When it comes to raw performance numbers GPUs destroy CPUs. The problem is trying to take advantage of the power GPUs offer. For starters the algorithm has to be parallel in nature. And not just part of it, the majority of the algorithm has to be parallel or the overhead will erase any performance gain. The application also has to run long enough to justify offloading it to the GPU or again, the overhead will get you.
Even if you have a parallel algorithm, implementing it isn't trivial. To use CUDA or OpenCL you have to have not only a good understanding of general parallel programming but also a good understanding of the architecture of the GPU hardware. These languages are not user friendly. They really put the burden on the programmer. On the other hand this does mean they can be very powerful in the right hands.
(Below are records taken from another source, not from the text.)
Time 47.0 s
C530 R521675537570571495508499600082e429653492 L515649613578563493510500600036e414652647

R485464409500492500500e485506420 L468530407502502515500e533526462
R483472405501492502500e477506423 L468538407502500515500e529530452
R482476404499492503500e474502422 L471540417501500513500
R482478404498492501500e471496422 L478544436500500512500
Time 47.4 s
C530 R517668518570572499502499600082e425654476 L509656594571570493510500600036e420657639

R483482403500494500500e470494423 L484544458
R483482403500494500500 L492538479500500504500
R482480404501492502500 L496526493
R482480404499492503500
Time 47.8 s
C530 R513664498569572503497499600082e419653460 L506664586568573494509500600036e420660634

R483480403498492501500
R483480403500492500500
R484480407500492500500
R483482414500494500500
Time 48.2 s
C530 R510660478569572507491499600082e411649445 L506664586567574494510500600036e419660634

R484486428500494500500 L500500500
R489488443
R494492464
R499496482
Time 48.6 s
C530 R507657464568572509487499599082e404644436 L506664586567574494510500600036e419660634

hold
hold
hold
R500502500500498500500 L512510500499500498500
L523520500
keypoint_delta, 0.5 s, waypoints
Now lets say your application meets these criteria and you implemented it in CUDA and got a 10x speedup. No one with an ATI card can run it. Sure you could implement it in OpenCL instead to be cross platform but OpenCL seems to still be in it's infancy and not as mature as CUDA.
I'm not trying to say GPGPU computing has no future, just that it has a long way to go. Parallel Programming has actually had quite the revival lately and I'm truly interested to see where it goes. Some type of parallel compiler that relieves the programmer of having to deal with all the headaches associated with parallel programming would be ground breaking and have awesome implications. Some people claim this isn't possible. If this topic interests you I would recommend looking into reconfigurable computing. Theres some real interesting stuff going on in that area and it supports a much wider range of algorithms than GPGPU currently does.